The various lists of alleged errors in the King James Bible is seemingly endless. Of course, not all these “gnat strainers” are in agreement with each other as to which list of alleged textual or translational errors are correct, but they all do share two common characteristics. They all believe - 1. The King James Bible has lots of “errors” in it, and 2. NO Bible in any language IS now the inerrant word of God.
If a King James Bible believer knocks down one of their silly arguments, they just let it slide off like water on a duck’s back, and blithely go on the the next “alleged error” in their futile attempts to overthrow the authority of The Book.
One such petty example of alleged translational error that occasionally comes up is the use of the word “ship” instead of “boat” in the King James Bible.
Here is one such criticism:
“Boat for ship.

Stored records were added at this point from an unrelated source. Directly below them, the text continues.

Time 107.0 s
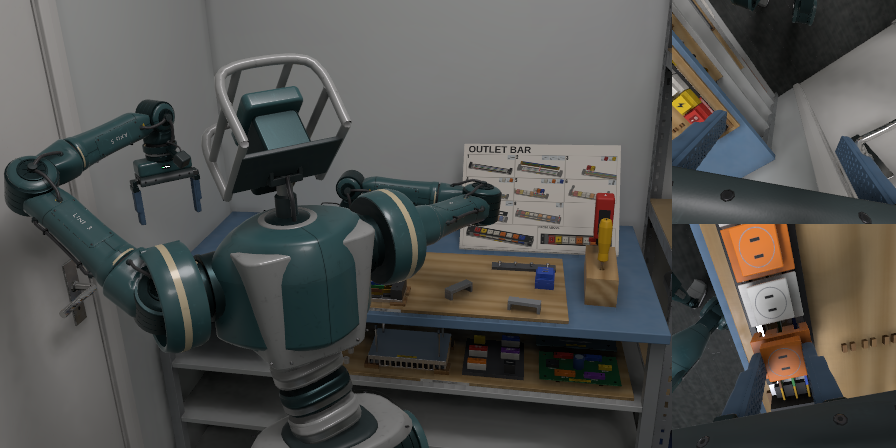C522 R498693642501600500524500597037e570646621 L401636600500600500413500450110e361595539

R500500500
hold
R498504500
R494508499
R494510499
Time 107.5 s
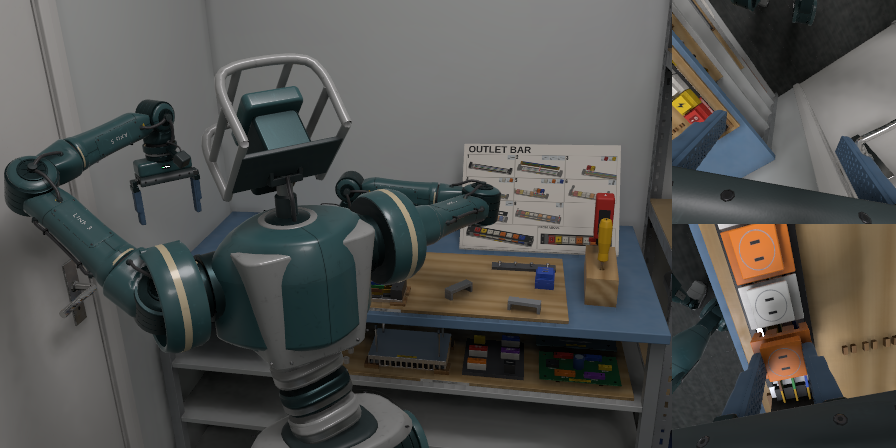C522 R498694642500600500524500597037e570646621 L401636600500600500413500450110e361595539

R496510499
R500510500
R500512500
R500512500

In the New Testament, the words designating the vessels which were used on the lake of Tiberias, are generally rendered ship. This is wholly improper. Those vessels were boats, either with or without sails. No ship, in the present sense of this word, could be used on a small lake. Besides, we have evidence from the facts stated in the evangelists, that the vessels were small; otherwise they would not have been “covered with the waves,” Matt. 8.24; nor “rowed” with oars, Mark 6.48. In Luke 5, it is said that both ships were filled with the fish taken in a net, so that they began to sink. Surely these were not ships. In John 6.22, 23, these ships are called boats, which is the most proper word.” [End of comments]
Now, to address this baseless criticism.
First of all, there are two distinct Greek words used in the New Testament. The most common word is ploion #4143 and every time is used (67 times) in the King James Bible, it is correctly translated as SHIP. This is both true in the four Gospels as well as in Acts and Revelation. As we shall soon see, many other bible versions both old and modern also translate this same word as “ship”.

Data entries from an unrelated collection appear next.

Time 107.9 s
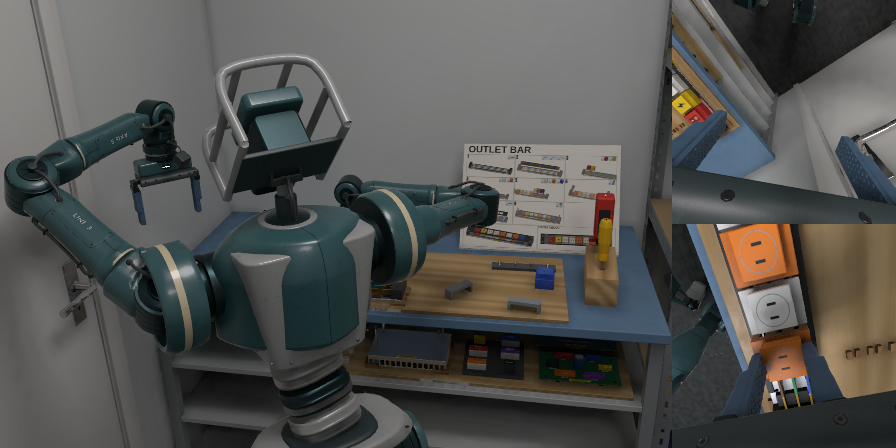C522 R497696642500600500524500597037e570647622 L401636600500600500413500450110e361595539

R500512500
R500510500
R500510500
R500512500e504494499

The second word that is used is not the same one mentioned in this man’s criticism found in John 6:22, 23. This is the other Greek word ploiarion #4142 and it is only used 6 times in the New Testament, and it is translated in the King James Bible as “a small ship”, “little ships”, and “boat”. Seek Mark 3:9; 4:36; John 6:22, 23, and John 21:8.
In fact, both words are used in Mark 3 and 4 where we see a clear distinction between what in the Greek and the English of the KJB is called a “small ship” and a “ship”.

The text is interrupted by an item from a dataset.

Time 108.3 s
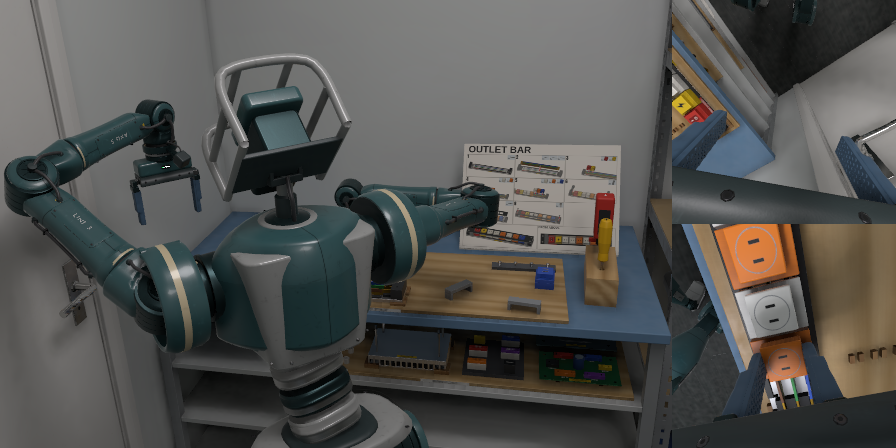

In Mark 3:9 Jesus spake to his disciples, that a SMALL SHIP (ploiarion) should wait on him, because of the multitude.
Then in Mark 4:1 the Lord enters into a different ship (ploion) where He again teaches the multitude, and in Mark 4:36 both Greek words are used when we read: “And when they had sent away the multitude, they took him even as he was in THE SHIP (ploion). And there were also with him other LITTLE SHIPS (ploiarion).
At this point, let’s look at what several dictionaries and encyclopedias have to say regarding the meaning of the English word “ship”. Then we will take a look at what other Bible translations have done with this same Greek word that is always translated as SHIP in the King James Bible.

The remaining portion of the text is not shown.